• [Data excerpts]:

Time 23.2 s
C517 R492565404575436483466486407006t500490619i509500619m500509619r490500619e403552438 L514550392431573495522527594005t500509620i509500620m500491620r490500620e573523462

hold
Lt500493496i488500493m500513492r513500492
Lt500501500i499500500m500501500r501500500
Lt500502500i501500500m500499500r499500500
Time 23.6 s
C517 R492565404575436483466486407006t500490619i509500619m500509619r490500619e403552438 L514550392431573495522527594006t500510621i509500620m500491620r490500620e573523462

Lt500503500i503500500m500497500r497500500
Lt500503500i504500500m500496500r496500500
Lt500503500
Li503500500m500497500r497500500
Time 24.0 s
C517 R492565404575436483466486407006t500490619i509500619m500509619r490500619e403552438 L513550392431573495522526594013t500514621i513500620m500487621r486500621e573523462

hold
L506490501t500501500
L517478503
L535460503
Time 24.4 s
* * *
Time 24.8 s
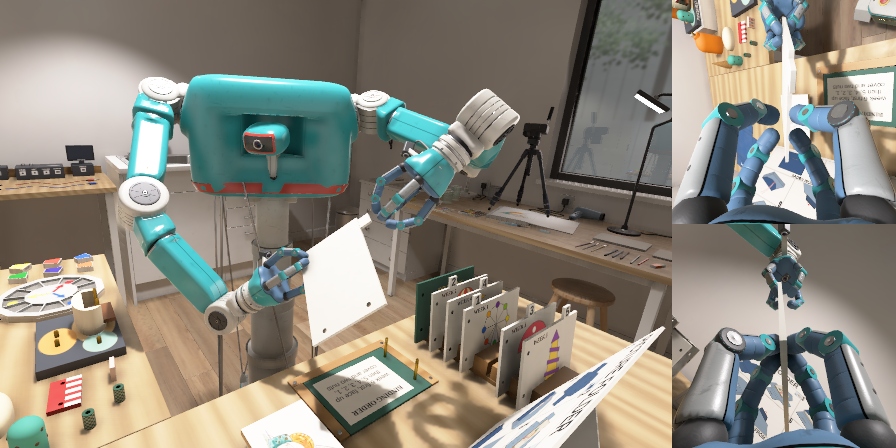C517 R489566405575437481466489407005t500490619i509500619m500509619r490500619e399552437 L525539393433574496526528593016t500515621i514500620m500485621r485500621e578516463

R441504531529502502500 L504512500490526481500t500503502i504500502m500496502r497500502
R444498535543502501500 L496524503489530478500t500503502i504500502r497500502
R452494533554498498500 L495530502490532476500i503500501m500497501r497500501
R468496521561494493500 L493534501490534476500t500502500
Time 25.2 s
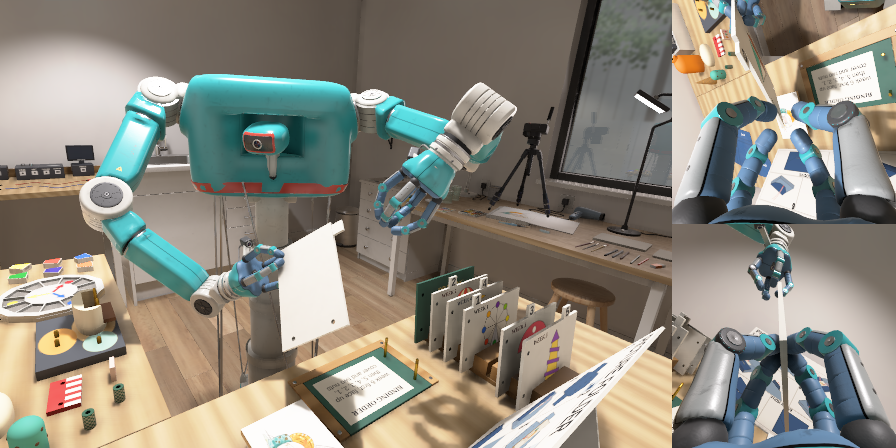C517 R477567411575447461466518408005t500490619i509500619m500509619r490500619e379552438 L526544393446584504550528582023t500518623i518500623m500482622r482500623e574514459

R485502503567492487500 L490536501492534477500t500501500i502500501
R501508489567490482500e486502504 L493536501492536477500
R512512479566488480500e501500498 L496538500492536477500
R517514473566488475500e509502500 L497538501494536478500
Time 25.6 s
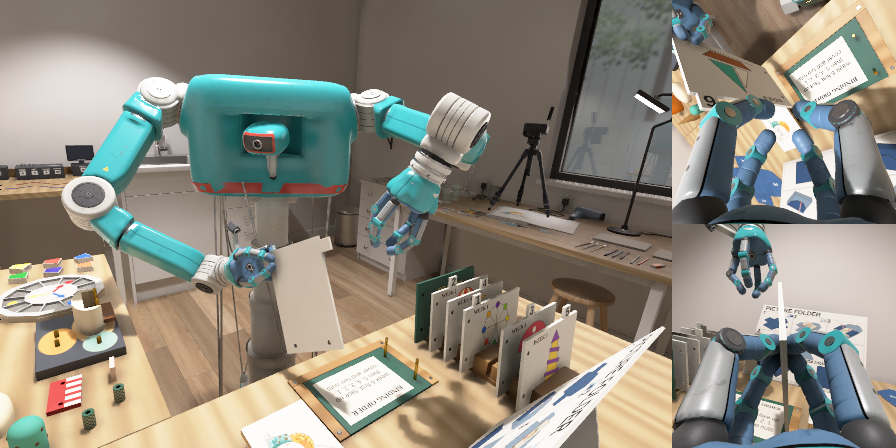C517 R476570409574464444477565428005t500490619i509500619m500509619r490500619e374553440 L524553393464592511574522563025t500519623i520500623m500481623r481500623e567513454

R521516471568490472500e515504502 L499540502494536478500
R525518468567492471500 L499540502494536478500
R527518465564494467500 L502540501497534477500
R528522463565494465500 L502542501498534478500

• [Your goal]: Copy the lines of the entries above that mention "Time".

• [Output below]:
Time 23.2 s
Time 23.6 s
Time 24.0 s
Time 24.4 s
Time 24.8 s
Time 25.2 s
Time 25.6 s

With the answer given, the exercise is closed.